Originally written as a poem “Strange Fruit” by Abel Meeropol became a song performed famously by Billie Holiday. Meeropol, a white, Jewish high school teacher from the Bronx and a member of the Communist Party wrote it as a protest against lynchings.
His inspiration came from the photograph by Lawrence Beitler of the 1930 lynching of Thomas Shipp and Abram Smith in Marion, Indiana. Shipp and Smith were African American men who were taken from jail by a mob, beaten then lynched on 7 August 1930. Meeropol said that the photograph had haunted him for days.
He published the poem under the title “Bitter Fruit” in 1937.
Southern trees bear strange fruit,
Blood on the leaves and blood at the root,
Black bodies swinging in the southern breeze,
Strange fruit hanging from the poplar trees.
Pastoral scene of the gallant south,
The bulging eyes and the twisted mouth,
Scent of magnolias, sweet and fresh,
Then the sudden smell of burning flesh.
Here is the fruit for the crows to pluck,
For the rain to gather, for the wind to suck,
For the sun to rot, for the trees to drop,
Here is a strange and bitter crop.
Meeropol who wrote under the pen name “Lewis Allan “eventually set it to music and he and his wife along with singer Laura Duncan, performed it as a protest song in New York venues in the late 1930s. Meeropol played it for a New York club owner — who ultimately gave it to Billie Holiday.
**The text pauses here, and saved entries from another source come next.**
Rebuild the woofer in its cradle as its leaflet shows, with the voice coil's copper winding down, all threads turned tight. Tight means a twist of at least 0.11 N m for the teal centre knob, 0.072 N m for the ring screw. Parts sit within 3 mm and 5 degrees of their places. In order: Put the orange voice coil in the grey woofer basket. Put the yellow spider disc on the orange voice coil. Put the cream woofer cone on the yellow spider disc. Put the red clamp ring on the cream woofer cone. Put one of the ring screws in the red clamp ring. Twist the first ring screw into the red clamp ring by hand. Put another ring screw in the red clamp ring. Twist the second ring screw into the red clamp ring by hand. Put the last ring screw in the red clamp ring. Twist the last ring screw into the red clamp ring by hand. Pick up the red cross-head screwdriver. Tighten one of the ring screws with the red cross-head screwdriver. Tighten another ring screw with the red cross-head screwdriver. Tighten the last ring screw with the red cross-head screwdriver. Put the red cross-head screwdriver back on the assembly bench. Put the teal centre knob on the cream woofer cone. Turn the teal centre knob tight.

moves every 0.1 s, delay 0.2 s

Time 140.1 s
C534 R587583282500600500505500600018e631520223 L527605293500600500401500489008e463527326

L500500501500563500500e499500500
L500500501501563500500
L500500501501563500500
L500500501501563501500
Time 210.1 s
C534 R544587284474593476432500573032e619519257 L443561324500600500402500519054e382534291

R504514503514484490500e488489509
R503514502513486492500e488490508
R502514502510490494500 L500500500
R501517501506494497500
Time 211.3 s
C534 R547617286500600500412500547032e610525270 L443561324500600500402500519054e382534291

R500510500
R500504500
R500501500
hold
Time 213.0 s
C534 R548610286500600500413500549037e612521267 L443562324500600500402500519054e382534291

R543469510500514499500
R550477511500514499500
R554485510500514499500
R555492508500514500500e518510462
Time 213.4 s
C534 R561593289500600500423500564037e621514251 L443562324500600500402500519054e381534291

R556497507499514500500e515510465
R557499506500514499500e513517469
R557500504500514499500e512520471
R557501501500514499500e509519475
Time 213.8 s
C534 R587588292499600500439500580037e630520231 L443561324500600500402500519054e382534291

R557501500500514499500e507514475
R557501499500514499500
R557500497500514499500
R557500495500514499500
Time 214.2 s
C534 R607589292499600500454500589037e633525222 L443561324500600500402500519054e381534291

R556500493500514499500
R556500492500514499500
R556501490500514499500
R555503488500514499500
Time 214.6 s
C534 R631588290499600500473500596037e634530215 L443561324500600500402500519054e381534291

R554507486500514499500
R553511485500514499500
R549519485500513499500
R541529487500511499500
Billie Holiday first performed the song at the popular cabaret club, Café Society in 1939. Café Society was New York’s only truly integrated nightclub, a place catering to progressive types with open minds. Holiday said that singing it made her fearful of retaliation but, because its imagery reminded her of her father who died of pneumonia in 1937 after several segregated southern hospitals refused to treat him, she continued to sing the piece, making it a regular part of her live performances.
The song became a cry for civil rights. The late jazz writer Leonard Feather once called “Strange Fruit” “the first significant protest in words and music, the first unmuted cry against racism.”